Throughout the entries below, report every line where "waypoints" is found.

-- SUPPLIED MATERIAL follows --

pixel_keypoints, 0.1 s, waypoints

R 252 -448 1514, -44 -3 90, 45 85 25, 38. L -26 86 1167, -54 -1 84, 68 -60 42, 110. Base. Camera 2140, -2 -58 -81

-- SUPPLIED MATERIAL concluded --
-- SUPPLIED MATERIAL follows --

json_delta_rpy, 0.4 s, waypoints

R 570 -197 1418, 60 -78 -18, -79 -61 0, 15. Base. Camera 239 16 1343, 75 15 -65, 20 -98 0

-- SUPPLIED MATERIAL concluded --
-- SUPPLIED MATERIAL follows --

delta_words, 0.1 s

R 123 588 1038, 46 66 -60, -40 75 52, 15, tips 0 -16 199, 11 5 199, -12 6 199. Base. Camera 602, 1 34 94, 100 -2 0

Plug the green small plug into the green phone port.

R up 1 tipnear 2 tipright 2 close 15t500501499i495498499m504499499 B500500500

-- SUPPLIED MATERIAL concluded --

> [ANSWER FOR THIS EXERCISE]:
pixel_keypoints, 0.1 s, waypoints
json_delta_rpy, 0.4 s, waypoints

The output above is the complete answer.